Medical workers in Malawi’s public health facilities started a nationwide sit-in strike Monday to push the government to meet their longtime grievances, which include special allowances and improved conditions of service. The strike forced patients in many hospitals to return home without receiving medical care. Strike organizers said some medical workers could treat patients with critical conditions.
In some public health facilities medical workers were seen singing and dancing outside the hospitals.
While some patients like Nelia Banda of the M’bwatalika area returned home without receiving attention.
She said “Medical workers told me that they will not attend to me because they are not working today. They said I should come again on Monday next week. I am pregnant and yesterday I fell because of high blood pressure but I haven’t been assisted here.”
The strike is a result of the failure of negotiations between the medical workers and government authorities on worker demands dating back to February of this year.
The government had told the medical workers that it would increase their allowances and improve their working conditions instead of meeting the 15% salary increase that medical workers were demanding.
The increase was meant for risk allowance, top-up allowance and professional allowance. Put simply, this is income that medical workers receive for working overtime or for performing duties outside their normal schedule.
Daniel Nasimba is the general secretary for the Physician Assistants Union of Malawi (PAUM), one of the organizers of the strike.

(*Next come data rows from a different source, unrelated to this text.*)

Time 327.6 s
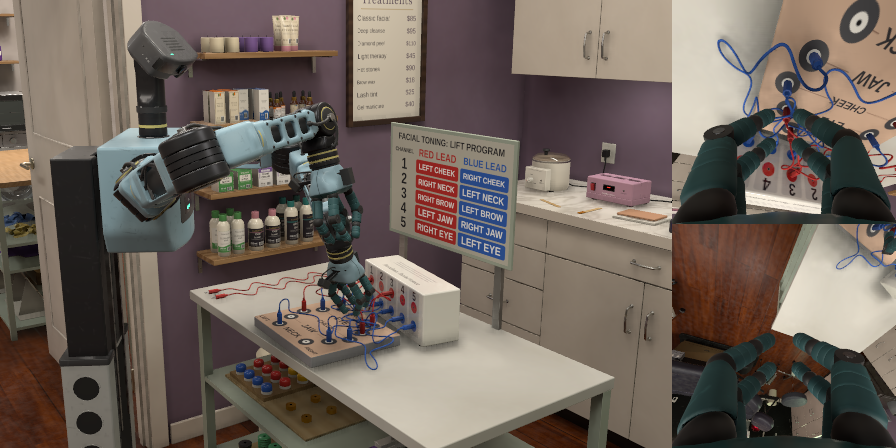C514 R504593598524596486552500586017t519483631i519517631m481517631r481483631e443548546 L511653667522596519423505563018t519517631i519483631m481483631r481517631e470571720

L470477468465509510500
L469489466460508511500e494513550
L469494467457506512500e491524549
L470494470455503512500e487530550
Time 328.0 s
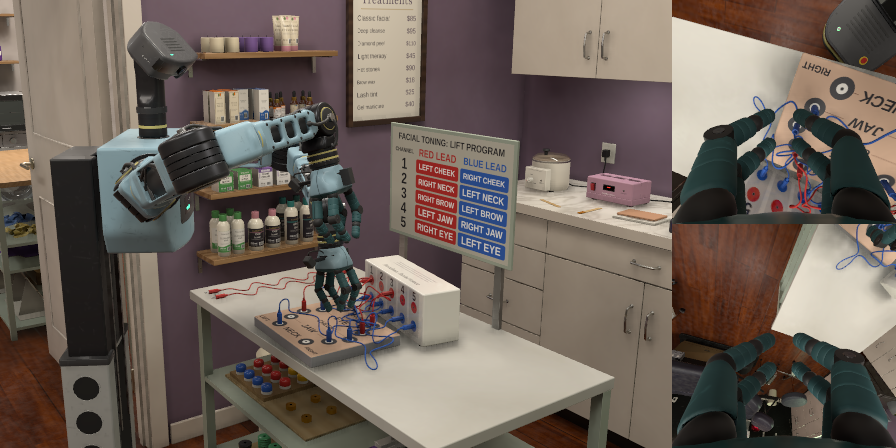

He said some staff members at the hospital were allowed to attend to patients with emergencies.
He said, “At least we have people. Every department has someone who can attend to any emergency that can come in. What is happening now is called a sit-in. It’s not a complete shutdown of the health service. We are all at work, nobody is at home.”
Nasimba said the workers will not return to duty fully — until the government honors its promise.
However, the Malawi government has obtained an injunction stopping the strike.
Organizers of the strike, the National Organization of Nurses and Midwives and the Physician Assistants Union of Malawi, said in a statement released Monday evening that they were consulting their legal team about the matter.